TLS errors in k8s

We are running version 1.13.2 of the vault in kubernetes (EKS) and periodically we get failures getting AWS credentials using an Ansible playbook. The ansible error indicates a 504 when making a request to the vault through a load balancer.

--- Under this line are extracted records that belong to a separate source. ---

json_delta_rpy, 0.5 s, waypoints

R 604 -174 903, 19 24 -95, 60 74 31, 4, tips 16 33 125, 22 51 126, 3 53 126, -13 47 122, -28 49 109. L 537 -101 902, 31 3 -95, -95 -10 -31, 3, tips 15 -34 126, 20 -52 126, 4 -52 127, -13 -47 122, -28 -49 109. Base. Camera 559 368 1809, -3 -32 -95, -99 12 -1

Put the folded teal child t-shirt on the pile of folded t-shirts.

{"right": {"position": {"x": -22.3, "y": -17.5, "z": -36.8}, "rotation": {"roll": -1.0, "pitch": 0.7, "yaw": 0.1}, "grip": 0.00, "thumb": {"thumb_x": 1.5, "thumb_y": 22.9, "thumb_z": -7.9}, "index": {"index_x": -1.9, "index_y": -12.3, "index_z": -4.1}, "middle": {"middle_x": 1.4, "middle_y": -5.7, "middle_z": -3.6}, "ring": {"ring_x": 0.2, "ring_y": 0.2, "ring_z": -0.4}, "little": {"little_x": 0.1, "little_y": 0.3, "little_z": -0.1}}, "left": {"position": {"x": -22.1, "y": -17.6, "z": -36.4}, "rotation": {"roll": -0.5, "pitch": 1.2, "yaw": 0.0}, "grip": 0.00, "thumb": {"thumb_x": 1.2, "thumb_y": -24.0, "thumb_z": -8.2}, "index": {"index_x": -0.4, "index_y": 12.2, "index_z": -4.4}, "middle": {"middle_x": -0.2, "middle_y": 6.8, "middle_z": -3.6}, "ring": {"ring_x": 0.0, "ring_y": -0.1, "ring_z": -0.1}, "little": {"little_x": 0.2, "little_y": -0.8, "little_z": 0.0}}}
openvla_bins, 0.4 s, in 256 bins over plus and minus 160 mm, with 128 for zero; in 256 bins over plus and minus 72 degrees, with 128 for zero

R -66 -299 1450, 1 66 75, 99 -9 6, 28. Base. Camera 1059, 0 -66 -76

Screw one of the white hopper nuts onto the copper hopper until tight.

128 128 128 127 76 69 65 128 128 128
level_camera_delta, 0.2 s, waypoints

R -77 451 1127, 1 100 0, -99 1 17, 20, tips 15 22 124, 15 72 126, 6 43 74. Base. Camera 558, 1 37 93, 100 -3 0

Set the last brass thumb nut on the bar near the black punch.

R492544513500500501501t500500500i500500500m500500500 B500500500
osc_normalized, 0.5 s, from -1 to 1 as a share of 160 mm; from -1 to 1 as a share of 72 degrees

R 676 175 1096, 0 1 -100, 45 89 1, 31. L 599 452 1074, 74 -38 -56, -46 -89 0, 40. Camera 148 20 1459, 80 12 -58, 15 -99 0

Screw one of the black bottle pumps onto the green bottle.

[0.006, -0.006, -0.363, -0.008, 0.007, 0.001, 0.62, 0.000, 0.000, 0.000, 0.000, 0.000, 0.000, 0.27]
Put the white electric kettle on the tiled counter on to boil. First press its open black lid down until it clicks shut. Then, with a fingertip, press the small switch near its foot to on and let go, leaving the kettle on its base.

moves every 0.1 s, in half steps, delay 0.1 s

In the vault log, we periodically see errors that look like this:

2024-05-15T17:04:22.196Z [INFO]  http: TLS handshake error from 10.0.2.163:24948: local error: tls: bad record MAC
2024-05-15T17:04:22.231Z [INFO]  http: TLS handshake error from 10.0.3.72:30634: local error: tls: bad record MAC
2024-05-15T17:04:40.541Z [INFO]  http: TLS handshake error from 10.0.2.163:6224: local error: tls: bad record MAC
2024-05-15T17:04:42.490Z [INFO]  http: TLS handshake error from 10.0.3.72:30692: local error: tls: bad record MAC
2024-05-15T17:05:07.845Z [INFO]  http: TLS handshake error from 10.0.3.72:36104: local error: tls: bad record MAC
2024-05-15T17:05:21.850Z [INFO]  http: TLS handshake error from 10.0.3.72:40434: local error: tls: bad record MAC
2024-05-15T17:05:27.405Z [INFO]  http: TLS handshake error from 10.0.2.163:24910: local error: tls: bad record MAC
2024-05-15T17:05:40.090Z [INFO]  http: TLS handshake error from 10.0.3.72:6970: local error: tls: bad record MAC
2024-05-15T17:05:41.401Z [INFO]  http: TLS handshake error from 10.0.2.163:5040: local error: tls: bad record MAC
2024-05-15T17:06:11.659Z [INFO]  http: TLS handshake error from 10.0.3.72:32928: write tcp4 10.0.4.235:8200->10.0.3.72:32928: i/o timeout
2024-05-15T17:06:33.815Z [INFO]  http: TLS handshake error from 10.0.2.163:37822: write tcp4 10.0.4.235:8200->10.0.2.163:37822: i/o timeout
2024-05-15T17:06:38.454Z [INFO]  http: TLS handshake error from 10.0.3.72:51210: write tcp4 10.0.4.235:8200->10.0.3.72:51210: i/o timeout
2024-05-15T17:06:41.241Z [INFO]  http: TLS handshake error from 10.0.3.72:14112: write tcp4 10.0.4.235:8200->10.0.3.72:14112: i/o timeout
2024-05-15T17:06:44.731Z [INFO]  http: TLS handshake error from 10.0.2.163:37246: write tcp4 10.0.4.235:8200->10.0.2.163:37246: i/o timeout
2024-05-15T17:06:45.101Z [INFO]  http: TLS handshake error from 10.0.3.72:14106: write tcp4 10.0.4.235:8200->10.0.3.72:14106: i/o timeout
2024-05-15T17:06:54.879Z [INFO]  http: TLS handshake error from 10.0.2.163:11580: write tcp4 10.0.4.235:8200->10.0.2.163:11580: i/o timeout

Is there something that we should be looking at to solve this problem?
Our vault is backed by S3 btw.

When Ansible is failing to connect to Vault, is it a one off scenario e.g.

  • attempt 1: works
  • attempt 2: works
  • attempt 3: fails
  • attempt 4: works

Or does the error happen consistently over a period of time?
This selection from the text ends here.